He spoke to me of the cows of Bombay — anyone can milk them in the street, directly into his cup of tea — and about the port of Karachi, the most dangerous on the planet, he said, you wouldn’t last a day there. It’s the realm of contraband, drugs, weapons. Custom inspectors don’t exist over there, he said. Everything is paid for in bottles of whiskey. The whores of Karachi are so badly treated they all have scars, bruises, cigarette burns.
Saadi had been through the Suez Canal I don’t know how many times, crossed the equator to go to Brazil, Argentina, South Africa. He had seen such violent storms that an immense freighter could dance like a fishing boat and where everyone was sick, everyone, even the pilot who steered with a bucket within mouth’s reach so he could puke without letting go of the controls; he had seen sailors die at sea, fall into the water and disappear in the turbulent immensity or else drop dead of fever or of sudden sadness, without enough time to reach terra firma to take care of them: then they’d throw the body into the waves, or the corpse would be folded up and piled into a freezer, according to the captain’s wishes; he had seen drunk sailors who could only sail with bottle in hand, sailors in knife fights over a girl or a wrong word, and even pirates, in the Gulf of Aden, boarding his ship and then abandoning it after a pitched battle with a military frigate, when the entire crew was locked up in the bottom of the hold. But strangely, the places he talked about with the most emotion were Anvers, Rotterdam and Hamburg, he loved the ports of the North, immense, bustling, serious, which adjoined big cities that had all the modern comforts — subways, luxury brothels, display windows, supermarkets, all kinds of bars, where the beer was cheap and where you could walk around without the fear of taking a knife in to the back like in Karachi.
Imagine dozens of kilometers of docks, he said, harbors over ten fathoms deep where the biggest boats in the world can moor — boats of the high seas, which normally never see any port: with our containers, we looked like small craft, pleasure boats next to those colossi when we passed each other in the channels. And the cities, ah my son, unfortunately we never stayed very long, but you’ve never seen so many skyscrapers, buildings of all kinds, in all colors like in Rotterdam, for instance. You’ve never seen so many immigrants, of all possible nationalities. As a matter of fact, I don’t think I saw more than one or two Dutchmen. There was a brothel full of just Thai girls, for instance. I even learned recently that the mayor of Rotterdam is Moroccan. That tells you how they respect foreigners, up there. A little like in the Gulf, I said. That made him crack up. You idiot, Rotterdam and Doha, they’re not the least alike, fool! And Hamburg! In Hamburg there are supermarkets for choosing whores and lakes in the middle of the city. In Anvers, in the center, you feel like you’re in the Middle Ages. But not a filthy Middle Ages like the Medina in Marrakesh or Tangier, no, an elegant, well-ordered Middle Ages, with magnificent squares and buildings that take your breath away.

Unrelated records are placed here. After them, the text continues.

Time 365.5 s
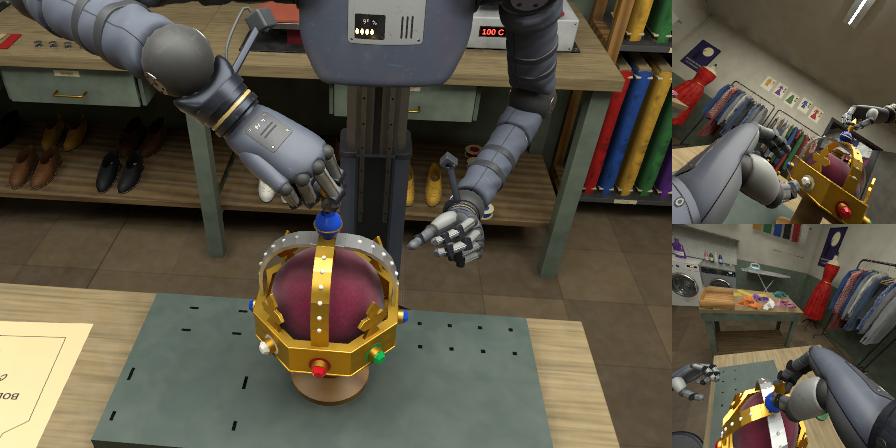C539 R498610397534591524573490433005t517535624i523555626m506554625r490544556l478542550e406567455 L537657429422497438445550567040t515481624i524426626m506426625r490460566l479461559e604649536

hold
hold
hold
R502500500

“Then it would be more like the Renaissance,” I said, to appear clever, to show I knew some things, too.
“What the hell difference does it make? I guarantee you’ve never seen ports like Anvers, Rotterdam, or Hamburg. Rotterdam was completely destroyed during the war, and look it at today. In our country it takes two years to fill a pothole in a street, imagine the number of centuries it’d take to rebuild Tangier if it was ever bombed, God forbid.”
Saadi had spent thirty years at sea, on a dozen different vessels, and for four years, he had been crisscrossing the Strait on board the
“Is that why you didn’t stay in Europe somewhere? Because of your family?”
“No, my son, no. It’s because when you spend months and months on a steel tub, you yearn for nothing except to go back to your armchair, your home. Europe is fine, it’s beautiful, it’s pleasant to be there on a stopover. But there’s nothing like Tangier, it’s my city.”